Em 19 de agosto de 1839, durante um encontro com a presença de membros da Academia de Ciências e da Academia de Belas-Artes, realizado no Instituo da França, em Paris, o cientista e secretário da Academia de Ciências, François Arago, apresentava ao mundo, o daguerreótipo, a “primeira câmera fotográfica do mundo”, invento desenvolvido por Joseph Nicèphore Niépce (1765-1833) com base nos experimentos de Louis Jacques Mandé Daguerre (1787-1851).
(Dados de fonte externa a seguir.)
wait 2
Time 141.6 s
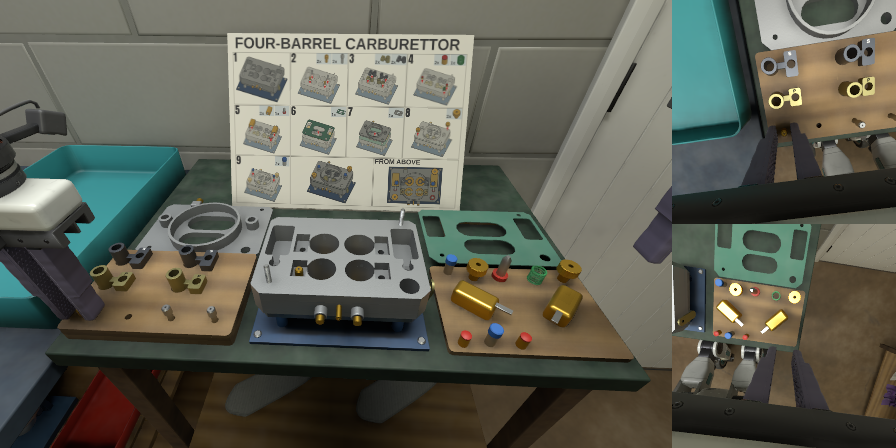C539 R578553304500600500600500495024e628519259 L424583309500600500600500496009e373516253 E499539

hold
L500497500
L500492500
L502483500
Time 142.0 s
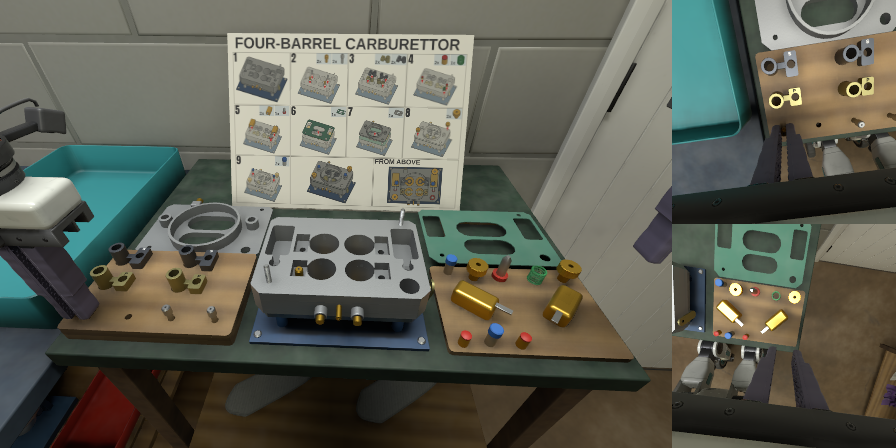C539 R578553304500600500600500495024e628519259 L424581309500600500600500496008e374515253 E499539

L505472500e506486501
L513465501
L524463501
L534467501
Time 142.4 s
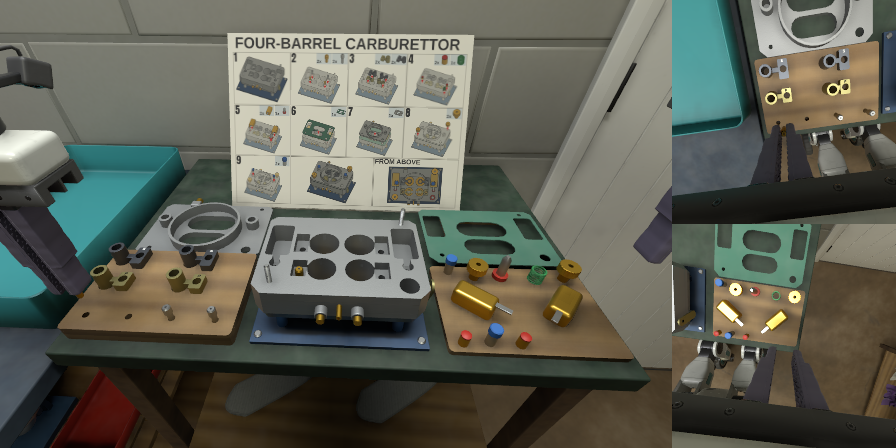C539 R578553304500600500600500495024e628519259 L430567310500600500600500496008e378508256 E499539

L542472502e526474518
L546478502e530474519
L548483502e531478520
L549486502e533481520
Em homenagem a esse momento histórico, a data passaria a ser comemorada como o “Dia mundial da Fotografia”.
Para celebrar a data, o Semanário conversou com apaixonados pela fotografia e com diferentes fotógrafos profissionais de Bento Gonçalves, explorando por meio de seus relatos e vivências os diferentes rumos e papéis do invento de Niépce e Daguerre, como objeto de arte, documentação histórica e eternização de transformações sociais e de acontecimentos da vida.
A foto como memória
No concreto, que circunda a boca de lobo, em frente à casa onde vive no bairro Santo Antão, Dolmires Lunardi, 76 anos, marcou a data em que seu lar começou a ser construído. O “vício em registrar a história”, como ele mesmo define, se revela também nas milhares de fotografias que abarrotam caixas de camiseta, sapatos e as paredes.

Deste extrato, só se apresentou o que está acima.